Penggunaan misoprosol pada penatalaksanaan abortus spontan juga bukan merupakan hal baru. Dalam penelitian Herabuty and Praserwawat (1997) menunjukkan bahwa pengunaan 200 µg misoprostol vaginal menunjukkan peningkatan yang bermakna dalam mengeluarkan massa jaringan dari dalam rahim dibandingkan terhadap plasebo (83,3% pada misoprostol terhadap 17,1% pada pacebo).
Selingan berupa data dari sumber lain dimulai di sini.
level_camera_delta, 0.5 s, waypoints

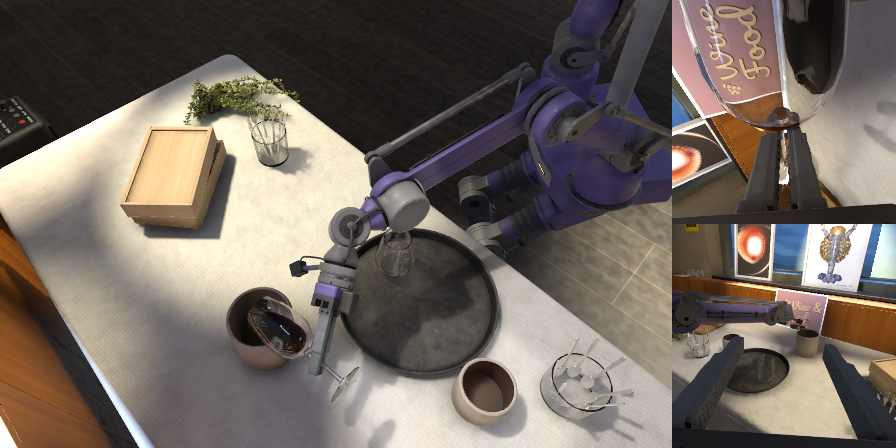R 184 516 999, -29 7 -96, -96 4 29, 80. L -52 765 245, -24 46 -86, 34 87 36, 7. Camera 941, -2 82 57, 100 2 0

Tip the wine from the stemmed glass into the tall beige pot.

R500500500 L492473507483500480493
Dalam penelitian yang dilakukan Suk Wai Ngai dkk, disarankan bahwa penggunaan misprostol vaginal dengan dosis 400 µg yang diulang pada hari 1, 3 dan 5 akan membeikan hasil yang efektif pada penatalaksanaan abortus spontan yang terjadi pada trimester pertama. Meskipun penggunaan misoprostol efektif tetapi penggunaan regimen ini memerlukan kunjungan pasien beberapa kali ke Rumah Sakit untuk follow-up dan rasa tidak nyaman pada pasien. Sehingga perlu studi yang lebih jauh mengenai dosis yang berbeda dan jadwal untk memperpendek pemberian terapi serta kunjungan untuk follow-up.